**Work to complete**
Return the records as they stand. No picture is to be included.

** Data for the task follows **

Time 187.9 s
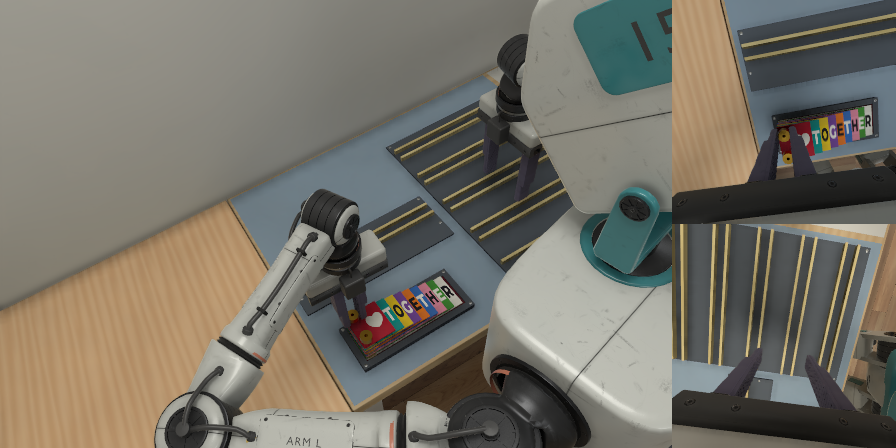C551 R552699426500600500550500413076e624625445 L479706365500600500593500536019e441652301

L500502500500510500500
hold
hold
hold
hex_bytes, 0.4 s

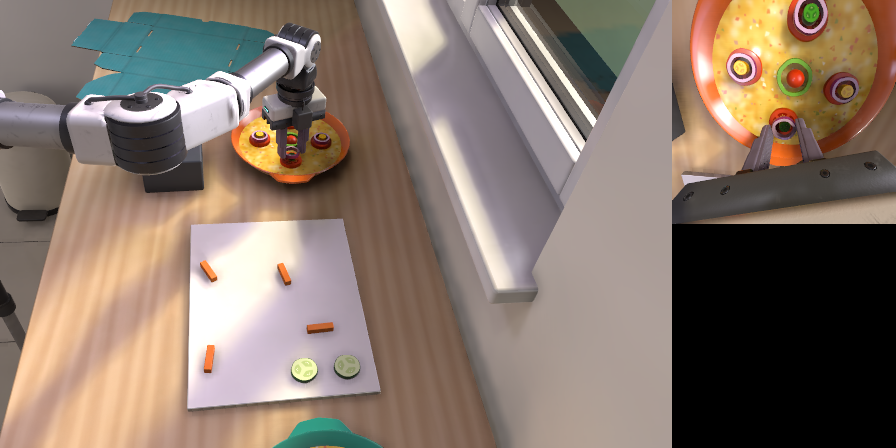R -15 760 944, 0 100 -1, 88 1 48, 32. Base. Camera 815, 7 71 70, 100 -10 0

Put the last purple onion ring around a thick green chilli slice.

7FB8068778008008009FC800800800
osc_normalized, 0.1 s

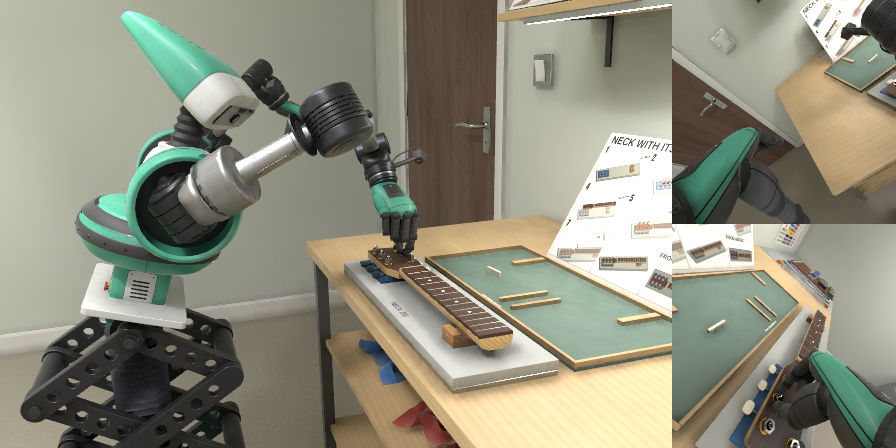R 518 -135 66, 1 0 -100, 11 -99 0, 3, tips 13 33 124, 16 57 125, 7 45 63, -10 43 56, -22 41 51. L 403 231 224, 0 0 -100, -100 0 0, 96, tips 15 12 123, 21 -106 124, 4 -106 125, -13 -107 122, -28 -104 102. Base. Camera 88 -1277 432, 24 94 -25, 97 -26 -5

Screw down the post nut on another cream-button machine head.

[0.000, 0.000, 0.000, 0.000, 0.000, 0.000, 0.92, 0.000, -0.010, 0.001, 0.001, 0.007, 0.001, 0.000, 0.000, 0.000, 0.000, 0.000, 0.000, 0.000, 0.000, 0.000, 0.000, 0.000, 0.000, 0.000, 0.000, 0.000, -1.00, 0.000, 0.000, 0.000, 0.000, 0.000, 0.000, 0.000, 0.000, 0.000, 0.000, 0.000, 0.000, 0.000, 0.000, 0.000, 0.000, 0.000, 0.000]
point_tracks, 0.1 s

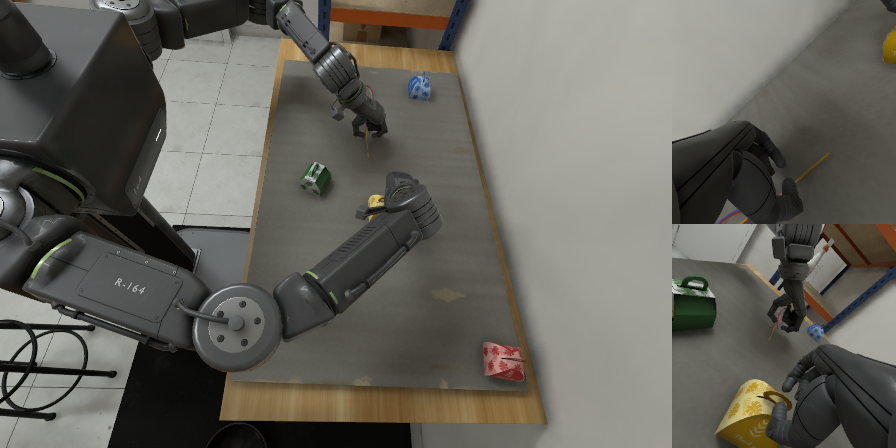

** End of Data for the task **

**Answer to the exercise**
Time 187.9 s
C551 R552699426500600500550500413076e624625445 L479706365500600500593500536019e441652301

L500502500500510500500
hold
hold
hold
hex_bytes, 0.4 s

R -15 760 944, 0 100 -1, 88 1 48, 32. Base. Camera 815, 7 71 70, 100 -10 0

Put the last purple onion ring around a thick green chilli slice.

7FB8068778008008009FC800800800
osc_normalized, 0.1 s

R 518 -135 66, 1 0 -100, 11 -99 0, 3, tips 13 33 124, 16 57 125, 7 45 63, -10 43 56, -22 41 51. L 403 231 224, 0 0 -100, -100 0 0, 96, tips 15 12 123, 21 -106 124, 4 -106 125, -13 -107 122, -28 -104 102. Base. Camera 88 -1277 432, 24 94 -25, 97 -26 -5

Screw down the post nut on another cream-button machine head.

[0.000, 0.000, 0.000, 0.000, 0.000, 0.000, 0.92, 0.000, -0.010, 0.001, 0.001, 0.007, 0.001, 0.000, 0.000, 0.000, 0.000, 0.000, 0.000, 0.000, 0.000, 0.000, 0.000, 0.000, 0.000, 0.000, 0.000, 0.000, -1.00, 0.000, 0.000, 0.000, 0.000, 0.000, 0.000, 0.000, 0.000, 0.000, 0.000, 0.000, 0.000, 0.000, 0.000, 0.000, 0.000, 0.000, 0.000]
point_tracks, 0.1 s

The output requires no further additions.